A cada sábado, pelas duas da tarde, lá estavam elas, debruçadas na janela, vendo o movimento da rua e esperando por mim.
E eu não faltava!
Com um colega de trabalho, às vezes com mais de um, eu passava ali religiosamente todo sábado, vindo a pé do Comércio, já um pouco "alto".
Depois de largar o trabalho ao meio dia reunia-me com amigos em bares da Cidade Baixa e começava a maratona sabatina.
Era sempre a mesma rotina: subíamos a pé a Ladeira da Montanha, fazíamos uma paradinha no 63, às vezes no 73 e seguíamos para a Curriachito, aquela rua estreitinha que ficava entre o cine Guarani e o paredão abaixo do jornal A Tarde. Quase sempre a gente arriava o óleo aí.
Mais tarde, era seguir para o Gravatá ao encontro das três garotinhas inocentes e, depois, de outras casas onde estavam meninas muito menos inocentes.
A caminhada continuava até o pé da Ladeira da Independência, onde às vezes havia carne fresca!
Lá pelas sete da noite era o momento de tomar o bonde para ir ver as namoradas, passar umas três horas com elas e dar uns amassos.
Às dez voltávamos a nos encontrar na Rua da Ajuda, no bar O Nogueira, tomar mais umas, comer um paio assado para aquecer as baterias e seguir para o Rumba Dancing. Quando dávamos sorte, a gente conseguia uma costela para nos aquecer pela madrugada, mas em geral pegávamos o primeiro bonde, às cinco e meia, e íamos para casa. A juventude e a saúde aguentavam! Hoje, só de escrever isso já me corre um frio na espinha, um certo cansaço, grande sonolência.

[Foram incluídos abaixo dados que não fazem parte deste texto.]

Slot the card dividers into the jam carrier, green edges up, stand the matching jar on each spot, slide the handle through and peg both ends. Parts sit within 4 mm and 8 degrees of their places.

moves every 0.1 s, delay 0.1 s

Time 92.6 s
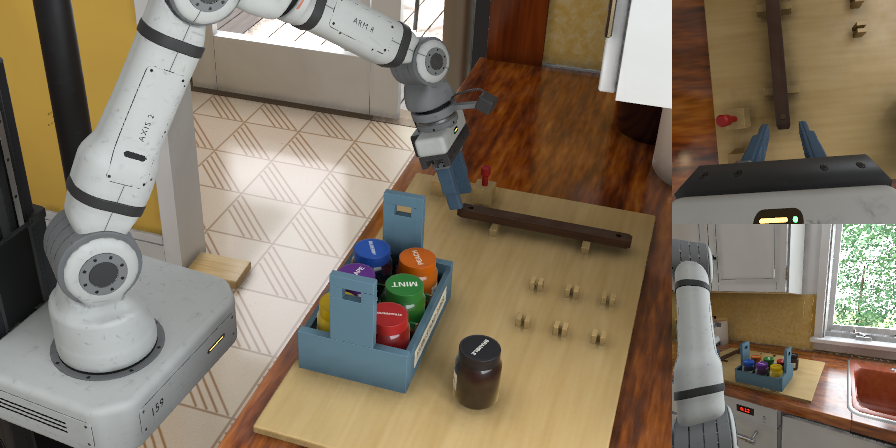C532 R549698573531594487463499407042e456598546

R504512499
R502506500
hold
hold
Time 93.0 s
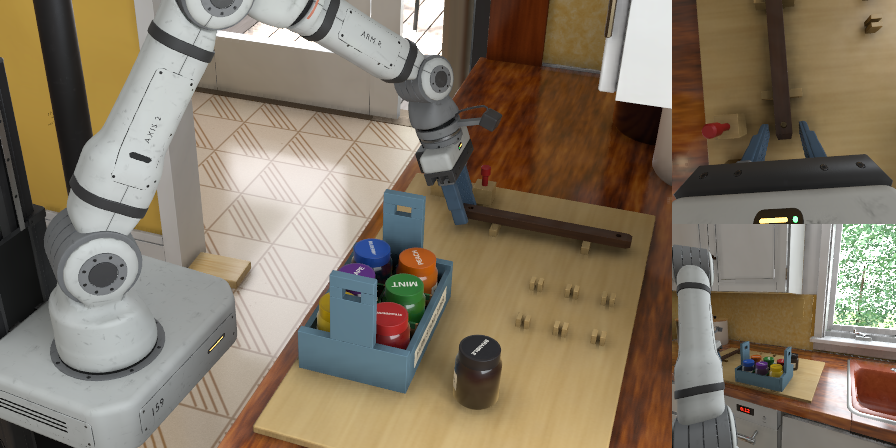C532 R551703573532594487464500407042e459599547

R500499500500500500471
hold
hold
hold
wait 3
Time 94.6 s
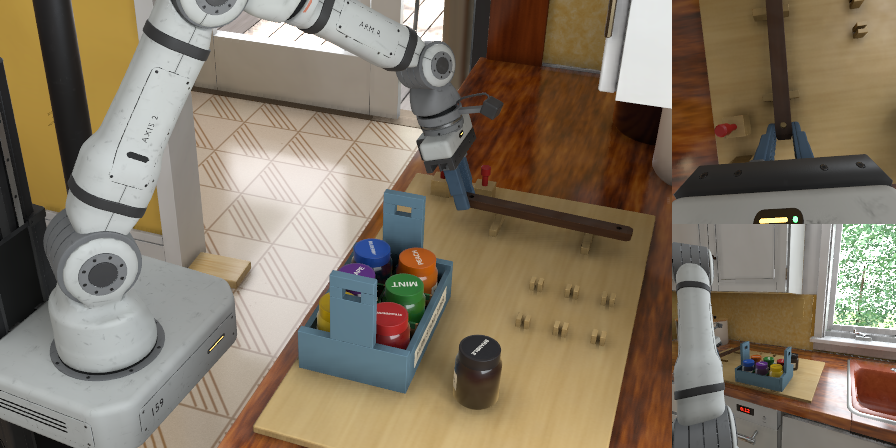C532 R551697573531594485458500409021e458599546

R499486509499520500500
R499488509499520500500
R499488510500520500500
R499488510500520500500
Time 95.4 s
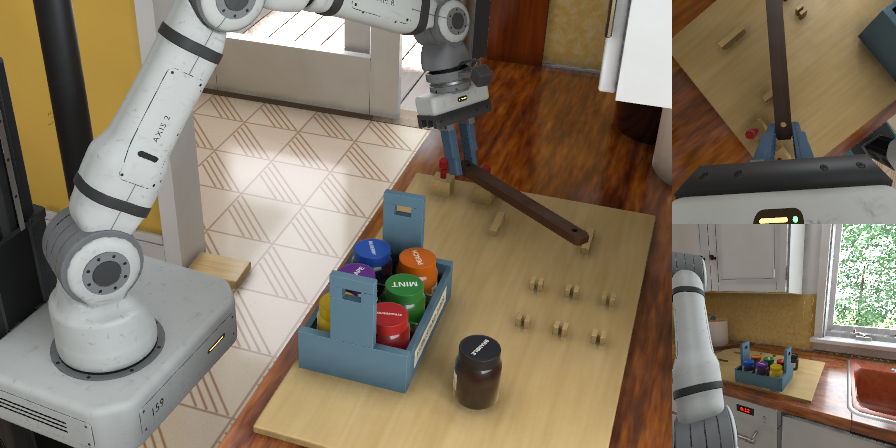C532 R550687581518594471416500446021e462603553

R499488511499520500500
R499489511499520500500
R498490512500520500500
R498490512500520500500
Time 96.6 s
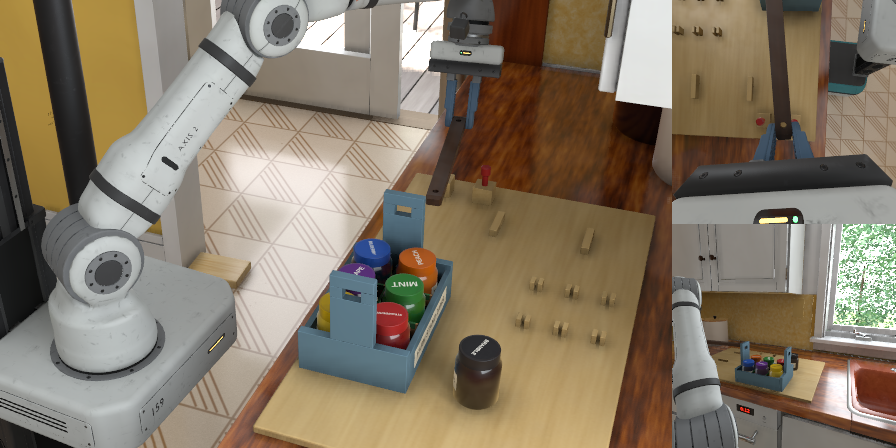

Mas, o artigo era sobre as meninas do Gravatá e eu estou aqui a recordar fatos que talvez devessem permanecer no baú de lembranças.
As meninas do Gravatá eram três irmãs saídas dos contos de Hans Christian Anderson para uma rua suspeita da Bahia dos anos cinquenta. Com idades entre 6 e 10 anos não pareciam resultar da miscigenação de raças baianas. Antes, lembravam crianças holandesas, daquelas que se viam em propaganda de leite Ninho, alouradas, faces coradas, exibindo saúde, verdadeiras figuras de biscuit.
Não acrescenta nada dar seus nomes verdadeiros. Podemos chamá-las, portanto, de Débora, Cristina e Simone. Nos anos em que passei em frente à janela delas, aguardado com expectativa e alegria por causa dos presentes que lhes levava - brinquedos baratos, caramelos e bombons - via-as crescer mês a mês, acompanhei seu desenvolvimento escolar, pois sempre batia uns dois dedos de prosa antes de continuar meu caminho. Jamais conheci seus pais, nunca soube de seus nomes, ou os vi na sala onde elas ficavam.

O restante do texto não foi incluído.